Adverse Reactions: Adverse effects, mild, and transitory. It causes nausea, vomiting, diarrhea,
and abdominal discomfort.
Oxamniquine
Oxamniquine is used for the treatment of S mansoni infections. It is active against both mature
and immature stages of S mansoni. It has also been used extensively for mass treatment.
Oxamniquine is readily absorbed orally.
Clinical Uses: Oxamniquine is safe and effective in all stages of S mansoni disease, including
advanced hepatosplenomegaly. It is better tolerated if given with food, although food delays
absorption. In mixed infections with S mansoni and S haematobium, oxamniquine has been
successfully used in combination with metrifonate.

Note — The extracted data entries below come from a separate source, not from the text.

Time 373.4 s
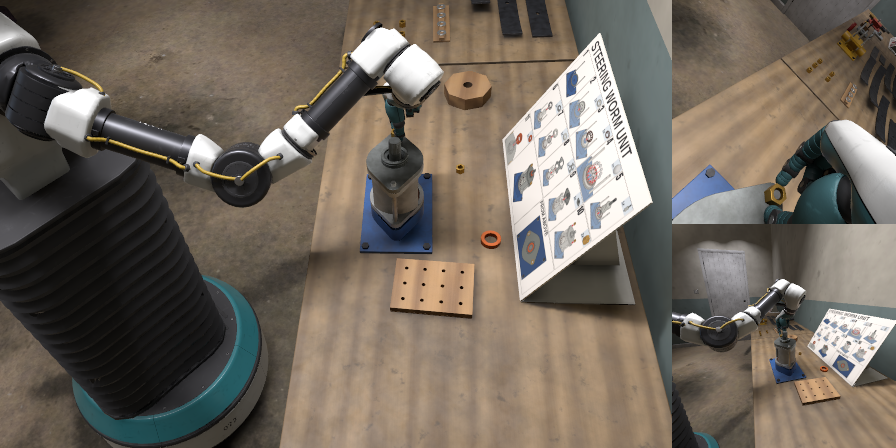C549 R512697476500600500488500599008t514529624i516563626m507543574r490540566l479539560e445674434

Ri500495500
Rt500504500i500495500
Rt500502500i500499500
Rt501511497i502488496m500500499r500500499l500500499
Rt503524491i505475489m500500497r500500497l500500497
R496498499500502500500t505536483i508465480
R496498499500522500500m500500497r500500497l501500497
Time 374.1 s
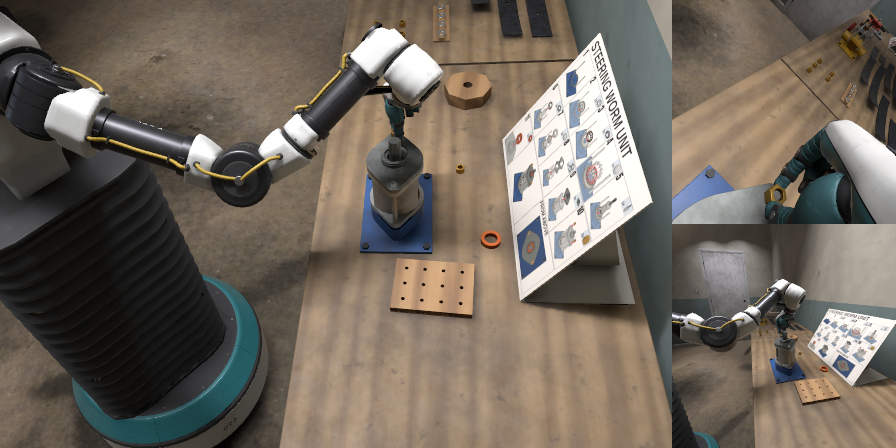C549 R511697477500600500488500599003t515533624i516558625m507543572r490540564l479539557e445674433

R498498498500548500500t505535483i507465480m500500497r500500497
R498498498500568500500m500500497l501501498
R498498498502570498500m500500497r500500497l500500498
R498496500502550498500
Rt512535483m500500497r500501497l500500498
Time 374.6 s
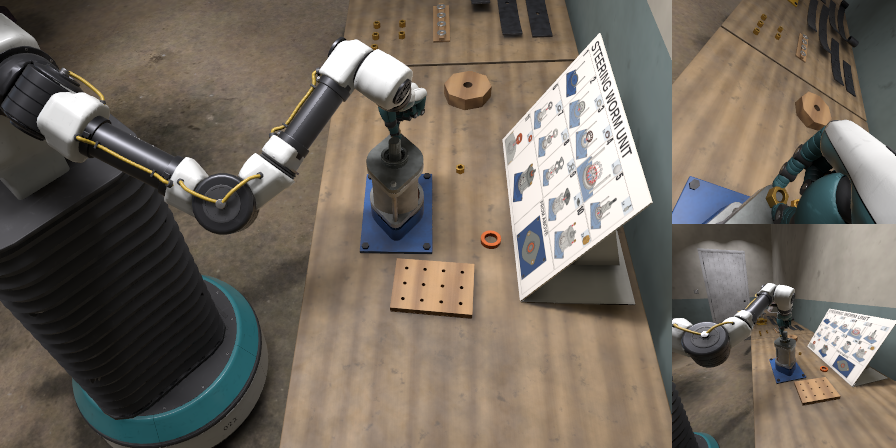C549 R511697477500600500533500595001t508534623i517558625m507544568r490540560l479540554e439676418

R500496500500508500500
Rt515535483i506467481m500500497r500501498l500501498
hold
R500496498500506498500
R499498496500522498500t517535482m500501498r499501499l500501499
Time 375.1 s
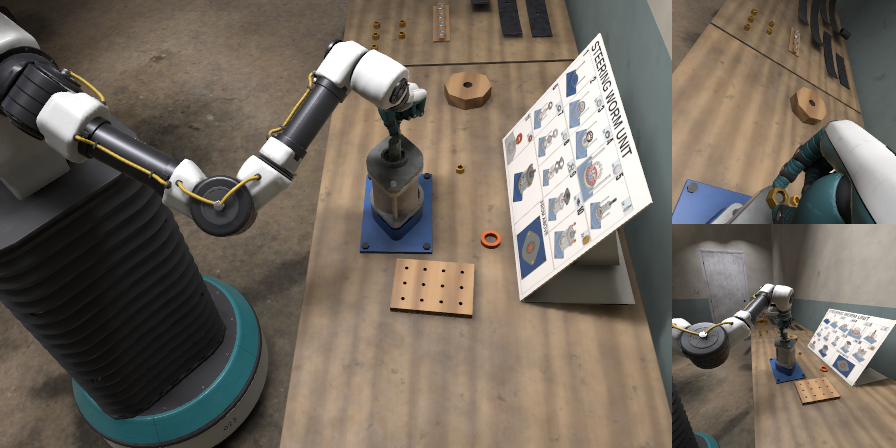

Adverse Reactions: Central nervous system symptoms are most common; nausea and
vomiting, diarrhea, colic, pruritus, and urticaria also occur.
Piperazine
The piperazine salts are alternative drugs in the treatment of ascariasis. Piperazine is readily
absorbed from the gastrointestinal tract, and maximum plasma levels are reached in 2-4 hours.
Most of the drug is excreted unchanged in the urine in 2-6 hours.
Anthelmintic Actions: Piperazine causes paralysis of Ascaris by blocking acetylcholine at the
myoneural junction. The paralyzed roundworms are unable to maintain their position in the host
and are expelled live by normal peristalsis.
Clinical Uses: Ascariasis
Adverse Reactions: Piperazine cause nausea, vomiting, diarrhea, abdominal pain, dizziness,
and headache.
Praziquantel
Praziquantel is effective in the treatment of schistosome infections of all species and most other
trematode and cestode infections, including cysticercosis. The drug’s safety and effectiveness
as a single oral dose have also made it useful in mass treatment of several of the infections. It
is rapidly absorbed after oral administration. Most of the drug is rapidly metabolized to inactive
products after a first pass in the liver. Excretion is mainly via the kidneys and bile.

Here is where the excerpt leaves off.